If we are very exhausted or not very optimistic, we can tune in for the Who Done It. We don’t
need to see the additional dolls, and that’s OK. The more attentive and intellectual we are, the
more deeply we can find our approach to the other, deeper dolls.

The mastermind of this methodology is that it manages to speak to smooth without alienating (or
antagonizing) dumb. It can speak to arduous audiences without insulting undemanding
audiences. It can stay wide-ranging for maximum audience and go contracted for maximum
engagement. It is at once stress-free and sociable, and amusing and interesting.

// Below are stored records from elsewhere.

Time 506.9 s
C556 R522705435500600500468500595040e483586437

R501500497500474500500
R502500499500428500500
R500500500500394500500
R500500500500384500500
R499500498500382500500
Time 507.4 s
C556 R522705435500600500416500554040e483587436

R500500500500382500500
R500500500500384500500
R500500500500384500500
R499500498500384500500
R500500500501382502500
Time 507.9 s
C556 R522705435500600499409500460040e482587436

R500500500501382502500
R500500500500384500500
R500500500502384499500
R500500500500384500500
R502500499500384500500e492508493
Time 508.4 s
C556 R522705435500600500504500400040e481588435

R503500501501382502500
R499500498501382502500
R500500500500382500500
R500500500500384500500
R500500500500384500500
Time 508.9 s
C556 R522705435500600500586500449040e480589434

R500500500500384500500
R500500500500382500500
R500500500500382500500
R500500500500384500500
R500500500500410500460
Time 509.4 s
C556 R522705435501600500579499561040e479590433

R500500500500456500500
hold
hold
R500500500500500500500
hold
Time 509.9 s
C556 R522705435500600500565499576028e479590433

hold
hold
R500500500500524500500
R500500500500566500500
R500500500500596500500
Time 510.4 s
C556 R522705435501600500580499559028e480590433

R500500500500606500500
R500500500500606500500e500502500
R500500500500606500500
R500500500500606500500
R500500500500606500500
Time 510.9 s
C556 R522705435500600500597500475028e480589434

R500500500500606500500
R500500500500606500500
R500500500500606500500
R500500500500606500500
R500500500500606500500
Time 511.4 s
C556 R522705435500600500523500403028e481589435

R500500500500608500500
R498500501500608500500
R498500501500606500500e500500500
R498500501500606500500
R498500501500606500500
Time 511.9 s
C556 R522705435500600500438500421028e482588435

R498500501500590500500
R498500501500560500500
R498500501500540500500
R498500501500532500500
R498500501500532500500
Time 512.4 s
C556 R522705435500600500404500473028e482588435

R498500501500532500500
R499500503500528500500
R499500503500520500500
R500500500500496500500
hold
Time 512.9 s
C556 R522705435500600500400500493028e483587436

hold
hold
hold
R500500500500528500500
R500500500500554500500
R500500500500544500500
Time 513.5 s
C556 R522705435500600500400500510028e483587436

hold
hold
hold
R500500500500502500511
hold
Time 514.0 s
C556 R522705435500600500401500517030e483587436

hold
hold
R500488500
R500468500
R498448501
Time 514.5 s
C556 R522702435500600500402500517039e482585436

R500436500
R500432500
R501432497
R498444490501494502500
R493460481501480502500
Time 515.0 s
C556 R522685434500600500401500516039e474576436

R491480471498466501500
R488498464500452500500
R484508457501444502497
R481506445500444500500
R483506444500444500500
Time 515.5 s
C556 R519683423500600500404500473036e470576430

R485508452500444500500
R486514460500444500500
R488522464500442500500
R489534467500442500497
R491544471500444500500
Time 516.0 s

The Russian Doll principle is chiefly valuable in politics, secret operatives’ work, spying,
storytelling and tax evasion. If you are good at it, and go into one of these professions, your
financial impartiality is assured.

 It has found a way to elude almost coded messages into the spectacle. Those who don’t quite
get it don’t really mind. Those who do get it love the show and the characters for daring to
beam a secret message in open air.

Examples:

For employee communication:

The biggest Russian doll or core note should be your business strategy, which will create the
framework, the scenery and the ambitions of the organisation and their people. All other
messaging can then be unloaded from this context and then further unpacked into openly
relevant messages for employees at a departmental and team level.
By following the Russian Nesting Doll principle you can use your strategy as a framework to
bond everything, get your people looking accelerative, and ensure a tangible assembly of the
employee's everyday goings-on to the strategic objectives of your organisation.

In organization:

In organizational terms, innovative conversions of management teams or groups, when part


of a culture that is not awfully innovative, can lead (and frequently do lead) to ‘uphill
transformations’, influencing, for example, the understandings of top leadership, perhaps
even, becoming a social role model.  In my consulting work, I have examples of this kind all
the time, which I sometimes wish I could show to the Doom and Gloom brigades running
many companies.
Ultimately, ‘the top ceiling’ in organizational terms, is Culture. Again, becoming paralysed
waiting to ‘fix the corporate culture’ does not make sense. Fixing subcultures (‘within their
own system’) is not only possible but, most of the time, a good place to start. Today, any
successful cultural shaping or cultural transformation is bottom-up. Top down cultural
dictation is a waste of time and money.
There is the need for awareness, both in terms of limitations and possibilities, because the
history of management thinking and management practices has plenty of deceiving
propositions. Some Quality and Continuous Improvement movements have focused too much
on ‘fixing problems within the system’ and, at the same time, claiming that this will change
the culture. But if honest, the culture is never changed by these fixes. People juts become
highly proficient at fixing problems. They never go beyond the Little Doll.
In gender equality:
When we compare the types of texts for the extent to which gendered categories refer to other
identity categories, we see that for both policy issues the variety of words is much higher in
the policy plans than in the laws. The analysis of the multiple identities show that in the
policy issue Equal pay and equal treatment the Russian doll seems to be a mother. That is, a
fair number of countries use labels that refer to both gender and parenthood.
For Domestic violence the Russian doll is a migrant woman. This means that a significant
number of the female actors that are being referred to in the policy categories also refer to
ethnic identity. In almost all of these cases the categories label an undifferentiated group of
individuals as ‘ethnic other’, namely immigrants.